O que leva um artista a criar? Qual é o motor que praticamente motiva a escrever, desenhar, pintar, esculpir ou realizar alguma atividade expressiva, em que o criador interprete, de alguma maneira, com a técnica que escolher, o mundo? Naturalmente, esse exercício conduz também a um autoconhecimento.
Embora a atividade do artista tenha elementos de solidão, quando se pensa nas ações do ateliê, o atual momento de isolamento social coloca mais um dado, que é o desse confinamento não ser uma escolha pessoal, mas uma imposição devido a uma necessidade maior de saúde pública.
Marli Takeda nos encaminha um de seus trabalhos mais recentes que, de certa maneira, ilustra como o andamento do processo criativo sofre idas e voltas em situações externas de crise. Comenta que inicialmente se voltou para o recorte dos adesivos que recicla, numa atitude mais silenciosa e introspectiva, para depois partir para pinturas menores que crescem.
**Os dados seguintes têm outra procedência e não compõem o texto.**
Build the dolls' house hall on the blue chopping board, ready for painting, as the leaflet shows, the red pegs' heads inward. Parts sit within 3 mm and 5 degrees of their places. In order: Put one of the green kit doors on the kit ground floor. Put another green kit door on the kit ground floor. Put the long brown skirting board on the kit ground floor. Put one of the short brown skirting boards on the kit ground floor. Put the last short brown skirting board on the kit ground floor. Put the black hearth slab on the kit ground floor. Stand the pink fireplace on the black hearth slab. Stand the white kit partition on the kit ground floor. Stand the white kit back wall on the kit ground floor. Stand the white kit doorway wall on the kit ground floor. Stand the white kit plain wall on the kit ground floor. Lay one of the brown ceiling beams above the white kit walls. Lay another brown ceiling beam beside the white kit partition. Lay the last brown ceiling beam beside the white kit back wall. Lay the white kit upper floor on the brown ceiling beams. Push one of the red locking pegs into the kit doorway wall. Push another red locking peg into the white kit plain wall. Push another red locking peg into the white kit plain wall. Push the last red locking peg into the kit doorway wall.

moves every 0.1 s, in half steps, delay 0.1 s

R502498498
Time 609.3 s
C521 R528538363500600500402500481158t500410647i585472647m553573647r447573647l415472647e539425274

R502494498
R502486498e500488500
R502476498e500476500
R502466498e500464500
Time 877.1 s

O vermelho dos fundos e a utilização da nobreza de amarelos e dourados são caminhos para continuar pesquisando. Sua arte, que tem, nas justaposições, sobreposições, transparências e combinações, elementos fundamentais, consiste, por ser motivada por misteriosas razões interiores, uma busca de soluções coloridas. Que elas perdurem no amanhã!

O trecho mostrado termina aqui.